Number one. What is the best way you found to estimate your rehab cost? I can plug the numbers into the BiggerPockets rehab calculator, which nice little plug there, but how do I know how much to put into each category? What is that going to cost me for flooring, paint roof?

Ashley: When you first get started, if you’re going to look at a house obviously, one tip would be to take a GC with you. That GC will be able to tell you right away what the figures will be. Once you understand the scope of a project a little bit better, there’s this magical thing called Google. Google is amazing. Google is a genius, and can help you determine the cost. Now obviously, it’s typically a range, and you should get estimates.

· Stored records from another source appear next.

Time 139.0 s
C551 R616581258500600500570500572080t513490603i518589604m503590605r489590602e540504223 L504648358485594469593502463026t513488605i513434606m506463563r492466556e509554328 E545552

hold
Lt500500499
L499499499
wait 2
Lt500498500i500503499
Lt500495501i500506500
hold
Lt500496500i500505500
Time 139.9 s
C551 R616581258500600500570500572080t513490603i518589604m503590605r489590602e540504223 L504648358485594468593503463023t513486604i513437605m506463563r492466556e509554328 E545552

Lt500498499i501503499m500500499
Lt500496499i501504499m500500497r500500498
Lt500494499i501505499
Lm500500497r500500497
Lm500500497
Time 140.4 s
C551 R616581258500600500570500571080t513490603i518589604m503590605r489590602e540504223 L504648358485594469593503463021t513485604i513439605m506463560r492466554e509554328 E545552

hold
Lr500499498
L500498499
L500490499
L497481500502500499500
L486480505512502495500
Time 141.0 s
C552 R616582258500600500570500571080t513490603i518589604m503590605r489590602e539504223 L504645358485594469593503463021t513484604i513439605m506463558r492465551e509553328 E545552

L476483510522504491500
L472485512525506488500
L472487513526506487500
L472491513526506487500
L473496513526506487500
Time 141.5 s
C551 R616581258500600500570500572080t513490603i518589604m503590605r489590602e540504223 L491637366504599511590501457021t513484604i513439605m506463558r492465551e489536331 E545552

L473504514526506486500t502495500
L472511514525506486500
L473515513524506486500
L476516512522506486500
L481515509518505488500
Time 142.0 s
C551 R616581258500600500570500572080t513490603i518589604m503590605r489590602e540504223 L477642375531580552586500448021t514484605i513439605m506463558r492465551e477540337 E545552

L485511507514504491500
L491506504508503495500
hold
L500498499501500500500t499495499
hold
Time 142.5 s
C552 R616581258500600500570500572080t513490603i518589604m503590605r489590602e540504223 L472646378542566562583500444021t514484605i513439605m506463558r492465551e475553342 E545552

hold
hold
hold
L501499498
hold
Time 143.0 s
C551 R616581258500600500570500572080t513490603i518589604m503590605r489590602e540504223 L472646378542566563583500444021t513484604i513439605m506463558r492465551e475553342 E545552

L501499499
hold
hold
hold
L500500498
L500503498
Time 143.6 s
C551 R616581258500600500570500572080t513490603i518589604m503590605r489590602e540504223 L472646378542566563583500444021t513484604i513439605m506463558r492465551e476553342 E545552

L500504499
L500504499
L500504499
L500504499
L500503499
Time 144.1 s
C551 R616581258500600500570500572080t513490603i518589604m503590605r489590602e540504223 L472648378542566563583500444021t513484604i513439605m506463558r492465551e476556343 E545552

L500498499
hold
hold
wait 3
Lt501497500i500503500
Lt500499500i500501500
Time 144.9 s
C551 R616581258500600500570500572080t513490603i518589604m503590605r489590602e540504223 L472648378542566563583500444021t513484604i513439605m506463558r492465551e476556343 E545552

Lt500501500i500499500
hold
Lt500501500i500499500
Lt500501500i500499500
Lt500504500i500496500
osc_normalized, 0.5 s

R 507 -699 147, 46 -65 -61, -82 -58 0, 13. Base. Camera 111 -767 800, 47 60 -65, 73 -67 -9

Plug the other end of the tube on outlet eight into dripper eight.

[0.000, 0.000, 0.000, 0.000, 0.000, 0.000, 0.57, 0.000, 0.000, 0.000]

When we first started we got three estimates on everything, regardless if it was a person that my dad had worked with before or not, we wanted to gauge what the going rate was. We did so by getting three estimates on every single component of the rehab.  Once you know those numbers, don’t assume that those numbers are going to stay the way they are indefinitely.

For example in the last year, in our area everything is gone up at least by 10%. If you aren’t tracking your rehab cost, you will miss that. If you went to go then look at a house and you bid on a house based on 10% less than what it actually comes in at, that could potentially be a huge difference. That could be a difference between a profit and a loss. It’s really important to stay on track of these numbers too.

David: Okay. Thank you, Ashley. That’s very good. Can you tell us, for a flip should I buy my home warranty or not? Can you tell us a little bit about what a home warranty is?

Ashley: In terms of, if you’re purchasing a flip? Is that what they’re asking?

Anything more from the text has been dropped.